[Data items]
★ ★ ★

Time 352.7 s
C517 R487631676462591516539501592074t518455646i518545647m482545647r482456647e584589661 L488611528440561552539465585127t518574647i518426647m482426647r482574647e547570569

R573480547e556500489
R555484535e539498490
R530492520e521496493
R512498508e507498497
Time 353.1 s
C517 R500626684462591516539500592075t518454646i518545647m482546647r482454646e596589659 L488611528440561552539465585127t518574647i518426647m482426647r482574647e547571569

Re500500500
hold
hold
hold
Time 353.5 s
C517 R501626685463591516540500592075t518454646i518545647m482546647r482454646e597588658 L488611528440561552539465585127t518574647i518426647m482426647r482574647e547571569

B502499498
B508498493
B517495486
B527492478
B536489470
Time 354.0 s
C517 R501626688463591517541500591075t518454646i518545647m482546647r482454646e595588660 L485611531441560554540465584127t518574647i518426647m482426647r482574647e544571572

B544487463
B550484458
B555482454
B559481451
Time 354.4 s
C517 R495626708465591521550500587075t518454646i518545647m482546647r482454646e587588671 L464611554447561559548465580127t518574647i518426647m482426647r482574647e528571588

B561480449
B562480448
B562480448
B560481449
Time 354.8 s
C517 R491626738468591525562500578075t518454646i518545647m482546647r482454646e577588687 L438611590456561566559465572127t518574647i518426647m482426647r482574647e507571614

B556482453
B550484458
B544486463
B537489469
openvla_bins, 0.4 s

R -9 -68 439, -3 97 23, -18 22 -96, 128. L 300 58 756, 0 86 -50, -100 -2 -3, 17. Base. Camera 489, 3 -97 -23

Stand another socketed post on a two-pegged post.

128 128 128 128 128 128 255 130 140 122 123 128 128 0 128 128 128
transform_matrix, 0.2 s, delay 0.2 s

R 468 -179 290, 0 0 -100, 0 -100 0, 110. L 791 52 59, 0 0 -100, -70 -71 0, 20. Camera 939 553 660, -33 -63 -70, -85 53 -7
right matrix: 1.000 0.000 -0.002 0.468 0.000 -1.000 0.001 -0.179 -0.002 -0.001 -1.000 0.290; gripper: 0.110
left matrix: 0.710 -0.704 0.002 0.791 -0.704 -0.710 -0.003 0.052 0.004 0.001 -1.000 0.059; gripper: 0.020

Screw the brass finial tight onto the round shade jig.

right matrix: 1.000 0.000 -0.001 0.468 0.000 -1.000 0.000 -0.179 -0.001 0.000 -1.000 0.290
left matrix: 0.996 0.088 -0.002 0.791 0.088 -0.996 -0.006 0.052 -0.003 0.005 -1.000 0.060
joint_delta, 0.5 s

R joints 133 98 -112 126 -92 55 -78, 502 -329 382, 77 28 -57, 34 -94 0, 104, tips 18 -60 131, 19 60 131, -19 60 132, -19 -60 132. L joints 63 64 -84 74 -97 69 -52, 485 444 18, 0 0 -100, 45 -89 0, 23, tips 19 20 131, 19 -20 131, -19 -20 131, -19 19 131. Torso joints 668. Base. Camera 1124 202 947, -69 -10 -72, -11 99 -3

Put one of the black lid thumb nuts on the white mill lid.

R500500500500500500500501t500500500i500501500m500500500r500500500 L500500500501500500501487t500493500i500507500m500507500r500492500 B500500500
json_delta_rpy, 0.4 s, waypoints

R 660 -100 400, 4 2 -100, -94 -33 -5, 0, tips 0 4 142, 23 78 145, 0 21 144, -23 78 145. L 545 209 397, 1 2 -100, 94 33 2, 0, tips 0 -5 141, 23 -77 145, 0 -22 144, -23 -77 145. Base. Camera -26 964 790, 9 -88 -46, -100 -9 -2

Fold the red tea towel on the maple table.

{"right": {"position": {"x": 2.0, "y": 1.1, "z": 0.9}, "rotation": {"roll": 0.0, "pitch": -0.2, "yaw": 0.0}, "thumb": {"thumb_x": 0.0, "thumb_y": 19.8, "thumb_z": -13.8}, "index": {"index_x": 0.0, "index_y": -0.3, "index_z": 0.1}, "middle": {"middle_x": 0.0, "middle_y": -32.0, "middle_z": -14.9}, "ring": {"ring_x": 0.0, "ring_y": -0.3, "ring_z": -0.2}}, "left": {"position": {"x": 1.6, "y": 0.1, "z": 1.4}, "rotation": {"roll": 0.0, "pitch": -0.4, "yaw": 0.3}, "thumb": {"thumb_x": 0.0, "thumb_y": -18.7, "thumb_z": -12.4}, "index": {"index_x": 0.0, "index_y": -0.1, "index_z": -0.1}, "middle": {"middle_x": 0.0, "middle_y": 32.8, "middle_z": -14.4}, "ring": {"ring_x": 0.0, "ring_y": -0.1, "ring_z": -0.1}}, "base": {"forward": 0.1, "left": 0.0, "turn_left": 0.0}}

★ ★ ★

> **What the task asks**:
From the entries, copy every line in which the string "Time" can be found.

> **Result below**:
Time 352.7 s
Time 353.1 s
Time 353.5 s
Time 354.0 s
Time 354.4 s
Time 354.8 s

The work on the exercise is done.